El regreso de Nikola Mirotic al baloncesto europeo era una de las grandes atracciones de esta Supercopa Endesa. El ala-pívot volvía a la que fue su casa, el WiZink Center, que le recibió con una sonora pitada en su estreno en partido oficial con el Barça. Fue el comienzo de un partido nada sencillo para él, en el que acabó con 14 puntos (6 de 14 en tiros), 5 rebotes y 11 de valoración en el triunfo del Barça ante el Valencia Basket, que supone el pase del equipo azulgrana a la final (71-65).

Mirotic salió como titular en el equipo de Svetislav Pesic. La sensación visual que da, viendo el partido en directo, a pocos metros de él, es de estar físicamente como un tiro. Ágil, rápido y fuerte. Muy grande. De salida, Pesic emparejó a Mirotic en la pintura con Ante Tomic como pareja interior. Enfrente, Bojan Dubljevic y Brock Motum.

Mirotic no anotó en su primera acción, un lanzamiento de dos, pero sí lo hizo en su segundo intento a canasta, que puso el 6-4 en el marcador con un reverso rapidísimo sobre su defensor. Falló su primer triple y volvió a anotar en el primer cuarto combinando ya con Brandon Davies en cancha. Se le vio activo, poniendo el balón en el suelo y tratando de ocupar mucho espacio en defensa con su físico. El Barça le buscó constantemente en sus primeros minutos, recibiendo de espaldas en varias ocasiones. Se sentó a 2 minutos del final del primer cuarto con 4 puntos, un 2 de 5 en tiros (falló sus dos primeros triples), 1 balón recuperado y 1 perdido.

Regresó a la cancha en el 2º cuarto, con 19-24, y cometió su primera falta. Esta vez, en ataque, se encontró Louis Labeyrie y cometió su segunda pérdida del partido intentando circular, antes de fallar un triple frontal (el tercero que erraba antes del descanso). Se le vio peleando por ganar la posición ya con Brock Motum, de espaldas, jugando mucho más cerca del aro de lo que habitualmente le habíamos visto en las últimas temporadas. Tuvo otro error en un semigancho antes de anotar una canasta en suspensión a una pierna. Media distancia, marca de la casa, justo antes del descanso. Su balance al descanso era de 6 puntos (3 de 8 en tiro), 2 rebotes y 3 de valoración.

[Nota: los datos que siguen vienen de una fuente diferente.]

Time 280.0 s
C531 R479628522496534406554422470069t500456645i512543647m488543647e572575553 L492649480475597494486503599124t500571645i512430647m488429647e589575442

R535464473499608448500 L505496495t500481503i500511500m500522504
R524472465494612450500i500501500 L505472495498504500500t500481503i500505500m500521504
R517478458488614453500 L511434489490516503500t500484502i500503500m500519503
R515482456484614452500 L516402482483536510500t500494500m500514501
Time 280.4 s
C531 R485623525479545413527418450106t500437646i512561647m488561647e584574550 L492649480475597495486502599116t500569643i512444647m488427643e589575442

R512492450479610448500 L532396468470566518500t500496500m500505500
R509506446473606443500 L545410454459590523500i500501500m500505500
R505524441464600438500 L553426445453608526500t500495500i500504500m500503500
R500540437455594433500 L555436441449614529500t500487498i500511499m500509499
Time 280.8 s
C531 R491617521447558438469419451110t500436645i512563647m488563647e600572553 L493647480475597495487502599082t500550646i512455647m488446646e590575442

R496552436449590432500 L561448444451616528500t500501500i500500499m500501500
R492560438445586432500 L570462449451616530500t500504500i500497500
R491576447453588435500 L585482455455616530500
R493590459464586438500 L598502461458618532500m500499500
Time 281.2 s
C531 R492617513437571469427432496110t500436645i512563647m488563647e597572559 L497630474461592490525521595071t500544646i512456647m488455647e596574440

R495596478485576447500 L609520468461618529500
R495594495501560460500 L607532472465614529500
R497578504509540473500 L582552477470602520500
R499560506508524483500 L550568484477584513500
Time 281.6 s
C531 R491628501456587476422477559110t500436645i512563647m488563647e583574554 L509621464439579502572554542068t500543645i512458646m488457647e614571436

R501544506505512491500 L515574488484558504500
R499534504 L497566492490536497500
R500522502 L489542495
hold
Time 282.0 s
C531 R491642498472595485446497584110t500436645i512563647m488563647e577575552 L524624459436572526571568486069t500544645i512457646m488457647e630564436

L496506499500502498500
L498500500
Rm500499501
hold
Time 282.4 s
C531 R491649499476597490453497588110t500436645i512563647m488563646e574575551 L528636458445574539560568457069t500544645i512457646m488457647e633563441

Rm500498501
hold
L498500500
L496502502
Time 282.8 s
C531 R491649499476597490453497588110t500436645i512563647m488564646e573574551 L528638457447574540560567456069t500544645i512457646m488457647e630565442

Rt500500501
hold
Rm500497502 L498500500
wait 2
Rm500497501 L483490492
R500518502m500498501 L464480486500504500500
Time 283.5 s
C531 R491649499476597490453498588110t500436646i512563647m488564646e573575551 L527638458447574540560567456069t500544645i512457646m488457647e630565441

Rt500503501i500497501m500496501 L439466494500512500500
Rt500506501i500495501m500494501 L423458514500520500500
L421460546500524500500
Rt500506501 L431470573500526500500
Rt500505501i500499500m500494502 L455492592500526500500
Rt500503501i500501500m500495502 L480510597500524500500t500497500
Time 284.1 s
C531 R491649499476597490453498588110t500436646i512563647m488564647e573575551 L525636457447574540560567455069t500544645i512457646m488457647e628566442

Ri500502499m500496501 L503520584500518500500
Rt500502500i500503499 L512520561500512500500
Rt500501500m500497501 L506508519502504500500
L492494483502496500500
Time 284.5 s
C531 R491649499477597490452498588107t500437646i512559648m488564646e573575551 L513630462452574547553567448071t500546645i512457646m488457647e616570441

Tras el paso por vestuario vimos la mejor versión de Nikola Mirotic. Firmó 5 puntos seguidos; primero con una canasta en transición y, en la siguiente acción, con un 2+1 que le puso ya en 11 puntos, emparejado con Labeyrie. Justo a continuación vimos una de las jugadas significativas que demuestran su buena forma. En un cambio defensivo, se quedó emparejado con Jordan Loyd, el estadounidense fichado por el Valencia esta temporada, y le aguantó en defensa en uno contra uno más allá de la línea 3. En las siguientes acciones, un fallo en suspensión desde media distancia y un triplazo con paso atrás (8 puntos en el tercer cuarto) antes de sentarse a falta de 4:45, sustituido por Pierre Oriola, con 14 puntos en su estadística, un 6 de 13 en tiros y 11 de valoración.

Mirotic se sentó con 46-38 en el marcador y volvió a pista en el último cuarto, con un 57-58 favorable al Valencia Basket y a falta de cinco minutos para el final. En ese tramo, no volvió a anotar, pero capturó dos rebotes importantes en defensa para acabar con esos 14 puntos. Un duelo nada sencillo para él, en el que no estuvo especialmente acertado en el lanzamiento pero demostró su facilidad para anotar en su regreso a Europa. Con él en cancha, el Barça ha registrado un +17 en el marcador.